Напал бы такой на меня, я б ему показала свои коготки! Но уж коль случилось то, что случилось с мамой, я б не стала на себе волосы драть. Если бы тот варнак еще раз ко мне сунулся, я б ему обломала бока бастрыком или ошпарила кипятком. Но тятя появился второй раз, и она не прогнала его.
Тятя рассказывал:
«Возвратился в рыбацкую артель. Неводим, стало быть, а нутро мое жжет. Сам не пойму, что такое. Жжет и жжет и все та девка мерещится, мокрые, как лывы после дождя, глаза ее. Вспомню про похабство, которое я сотворил с нею, дрожь по мне проходит, сам себе варнаком кажусь. Это еще бы ладно! Главное-то другое — жжет нутро и сердце просится к ней. Ну, вечером я и махнул в Кыштым. Постучался в окно. Выглянула, увидела меня и опять отпрянула. Я не ухожу — думаю, пусть лучше ухватом прогонит, а сам ни за что не уйду. Она помешкала, помешкала, да и отперла мне. Тут уж у меня нутро жечь перестало, только вот с сердцем неладно стало — к самому горлу подступает, прямо задыхаюсь я. К утру прибег в артель, а вечером побег к Дусе. И пошло-поехало. Днем чертомелил в артельке, а ночью спал у Дуси. Подвело меня всего, кожа да кости остались…»

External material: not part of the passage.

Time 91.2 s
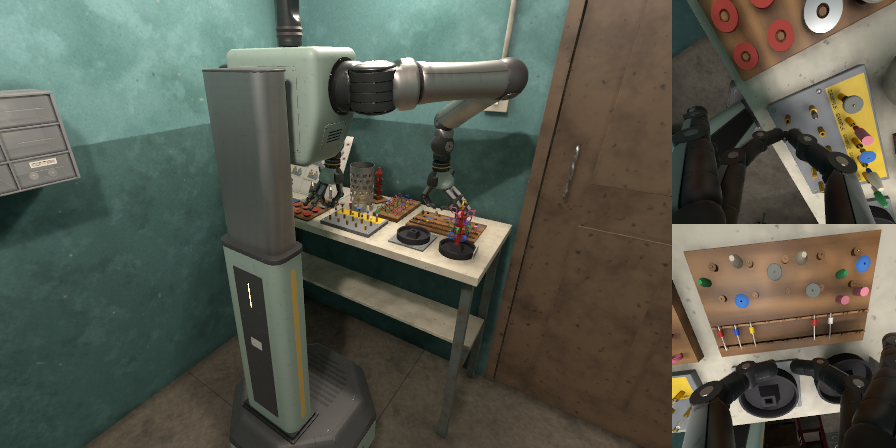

А тут пожар на Верхнем заводе. Вспыхнуло вдруг и сильно. Началось со склада серной кислоты. Погода выдалась жаркая и сухая. Небо стало белесым. Таким оно становится в нестерпимую жару, хотя на дворе только началась вторая половина мая. Все живое попряталось в тень. Ребятишки купались на пруду.
Быстрое жаркое пламя взметнулось на складе. Образовался ток воздуха, создались мощные вихри. Ими из пекла выбрасывались горящие плетеные корзинки, в которых хранились бутылки с кислотой. Занялись ближние дома. Один, другой — и пошел огонь гулять по тесовым крышам. Вот уже целая улица пылает. И все это вмиг, неожиданно. Люди обезумели, не успевают вытаскивать из огня самое необходимое. Метались с кудахтаньем куры, поднимались вверх на своих немощных крыльях, их подхватывало током воздуха и кидало в огонь. Телят и овец, которых не успевали выгнать из сараюшек, придавливало горящими бревнами и досками, и они сгорали заживо. Старухи тащили иконы, крестились и вовсю ругали большевиков-антихристов, из-за которых, по их мнению, происходят все беды.